Как меня зовут? - Шаргунов Сергей Александрович 4 стр.


— Сопля! Сопля полезла! — возликовали на перемене, и первый класс, мимо шедший, подхватил, заглядываясь.

Кощей удалился в конец коридора, сосал из пакетика сок, заботливо сунутый Ниной. Несчастье настигло: запыхавшийся озорник, отыграв в снежки, пробегая, широко стряхнул руки. Водица попала, Андрей поймал нос, сковырнул корочку…

О, сердобольная Яна с восковым лицом. Она водила ладонями по бедрам. Или посасывала карандаш. Жила рядом со школой и была “безбашенная”, с периодическим стеклом взора.
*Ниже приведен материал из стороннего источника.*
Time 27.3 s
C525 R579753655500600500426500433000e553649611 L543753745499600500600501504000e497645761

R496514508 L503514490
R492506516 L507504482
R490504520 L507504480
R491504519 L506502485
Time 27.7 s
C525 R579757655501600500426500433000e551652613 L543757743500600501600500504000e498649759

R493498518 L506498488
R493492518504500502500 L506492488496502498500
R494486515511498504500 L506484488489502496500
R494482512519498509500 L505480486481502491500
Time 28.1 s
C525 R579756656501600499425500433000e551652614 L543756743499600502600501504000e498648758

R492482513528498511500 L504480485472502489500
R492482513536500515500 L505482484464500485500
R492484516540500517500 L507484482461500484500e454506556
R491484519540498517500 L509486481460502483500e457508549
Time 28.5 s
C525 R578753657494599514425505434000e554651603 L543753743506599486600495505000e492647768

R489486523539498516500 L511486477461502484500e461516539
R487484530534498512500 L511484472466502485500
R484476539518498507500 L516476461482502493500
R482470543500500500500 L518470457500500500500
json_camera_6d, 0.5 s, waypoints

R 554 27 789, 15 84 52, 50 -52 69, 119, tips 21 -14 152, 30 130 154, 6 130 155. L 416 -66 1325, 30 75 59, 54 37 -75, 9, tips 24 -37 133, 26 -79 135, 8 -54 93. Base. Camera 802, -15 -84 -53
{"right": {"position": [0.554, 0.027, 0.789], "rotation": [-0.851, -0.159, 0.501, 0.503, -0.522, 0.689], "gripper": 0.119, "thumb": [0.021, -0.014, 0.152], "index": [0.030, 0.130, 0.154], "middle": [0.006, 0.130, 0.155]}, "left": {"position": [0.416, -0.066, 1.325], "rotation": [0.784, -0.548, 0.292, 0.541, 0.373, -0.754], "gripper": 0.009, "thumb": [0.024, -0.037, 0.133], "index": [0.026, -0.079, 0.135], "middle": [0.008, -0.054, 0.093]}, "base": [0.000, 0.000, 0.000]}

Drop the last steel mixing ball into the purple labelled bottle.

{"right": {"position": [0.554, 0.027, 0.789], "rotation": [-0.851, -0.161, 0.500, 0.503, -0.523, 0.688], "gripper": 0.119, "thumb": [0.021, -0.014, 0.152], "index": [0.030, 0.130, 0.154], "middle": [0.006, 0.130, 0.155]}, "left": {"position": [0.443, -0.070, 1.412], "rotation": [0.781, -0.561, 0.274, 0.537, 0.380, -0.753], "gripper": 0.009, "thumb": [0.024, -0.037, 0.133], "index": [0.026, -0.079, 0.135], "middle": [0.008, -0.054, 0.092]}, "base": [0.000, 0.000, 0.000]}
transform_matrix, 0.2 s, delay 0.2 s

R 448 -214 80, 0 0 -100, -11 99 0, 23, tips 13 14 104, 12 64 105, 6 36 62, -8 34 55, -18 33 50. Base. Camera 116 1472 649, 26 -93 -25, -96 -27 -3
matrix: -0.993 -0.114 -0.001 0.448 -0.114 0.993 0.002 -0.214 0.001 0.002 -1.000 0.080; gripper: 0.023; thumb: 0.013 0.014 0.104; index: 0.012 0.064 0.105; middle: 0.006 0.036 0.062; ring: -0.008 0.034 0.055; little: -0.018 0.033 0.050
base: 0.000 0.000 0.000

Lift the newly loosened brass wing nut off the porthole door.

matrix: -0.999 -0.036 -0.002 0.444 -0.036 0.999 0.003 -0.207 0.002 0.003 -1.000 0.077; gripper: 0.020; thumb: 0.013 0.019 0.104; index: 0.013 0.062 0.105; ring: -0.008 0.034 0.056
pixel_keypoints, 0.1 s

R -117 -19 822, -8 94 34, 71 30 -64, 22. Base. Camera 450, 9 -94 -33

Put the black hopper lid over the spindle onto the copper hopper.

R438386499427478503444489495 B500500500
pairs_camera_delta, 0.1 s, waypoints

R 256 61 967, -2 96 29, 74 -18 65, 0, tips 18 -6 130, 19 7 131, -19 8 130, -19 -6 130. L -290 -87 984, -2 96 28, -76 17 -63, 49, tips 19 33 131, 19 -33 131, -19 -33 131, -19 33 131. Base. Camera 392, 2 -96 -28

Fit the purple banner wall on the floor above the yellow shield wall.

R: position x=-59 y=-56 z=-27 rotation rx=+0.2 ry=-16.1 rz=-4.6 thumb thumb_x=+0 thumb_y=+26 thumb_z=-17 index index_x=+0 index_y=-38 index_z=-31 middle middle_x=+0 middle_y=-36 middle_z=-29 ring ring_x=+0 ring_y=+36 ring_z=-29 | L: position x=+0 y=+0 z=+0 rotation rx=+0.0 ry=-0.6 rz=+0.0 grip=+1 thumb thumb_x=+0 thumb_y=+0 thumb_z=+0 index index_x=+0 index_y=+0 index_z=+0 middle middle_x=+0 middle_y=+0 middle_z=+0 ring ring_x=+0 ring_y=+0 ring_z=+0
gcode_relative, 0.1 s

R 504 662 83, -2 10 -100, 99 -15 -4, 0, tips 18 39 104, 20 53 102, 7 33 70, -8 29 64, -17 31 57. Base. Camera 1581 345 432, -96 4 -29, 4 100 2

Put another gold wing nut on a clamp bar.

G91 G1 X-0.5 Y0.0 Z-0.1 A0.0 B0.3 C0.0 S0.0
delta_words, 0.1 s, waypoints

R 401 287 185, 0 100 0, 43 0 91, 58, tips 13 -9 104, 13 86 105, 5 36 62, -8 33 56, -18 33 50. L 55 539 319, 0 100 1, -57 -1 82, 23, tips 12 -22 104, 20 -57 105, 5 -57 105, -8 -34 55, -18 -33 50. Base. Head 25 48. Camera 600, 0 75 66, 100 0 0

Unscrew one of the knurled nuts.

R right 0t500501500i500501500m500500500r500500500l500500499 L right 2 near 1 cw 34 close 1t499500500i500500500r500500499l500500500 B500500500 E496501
Выпускной (“Не ходи туда, не сливайся с нечистотами!” — удерживал Владимир), дискотека, бутерброды, ее родители восседали на празднике, она облилась шампанским и поскакала за новой майкой. Сбивались с ног, липко сцепившись руками. В прихожей навалился, зацеловывал до гостиной, уронил на диван. Духота, серо-льдистое око телевизора, Андрей мараковал… Смущенно позвякивал сервиз.

Дорога обратно, укладывались вороны, чадил в тополиной кроне лопнувший фонарь. Девица прижалась свеженькой черной майкой, поелозила белеющим словом “YES”.

— Яночка! Мы теперь будем встречаться?

— Извини, ты не мой парень… — Поскакала ступеньками в школу и танцевала с другим, а на спине ловко белело: “NO”.

Андрей напился. Сходил с неприятелями за водкой.

— Ты стал настоящим пацаном!

Берет бутылку “Распутина”, переворачивает в себя, дальше обрывки: лицо в раковину, суматоха, сдвинутые под боком парты, “Пульс пощупай!” — “Скелет, ты живой?”

Все мы движемся, движемся, становясь скелетами… Они несли его тепленького, мертвецки пьяного, и фонари, чадящие и работящие, мелькали сквозь их грудные клетки.

Бросили на коврик у квартиры.

Открыл отец.

Раб божий

Тем летом была еще постель с одной соседкой-гуленой, блестками кофта, черные зоркие смородины, пряность рта, но постели этой было малым-мало. Где же вы, девчонки? Надо лечь, обнявшись, двигаясь друг в друге…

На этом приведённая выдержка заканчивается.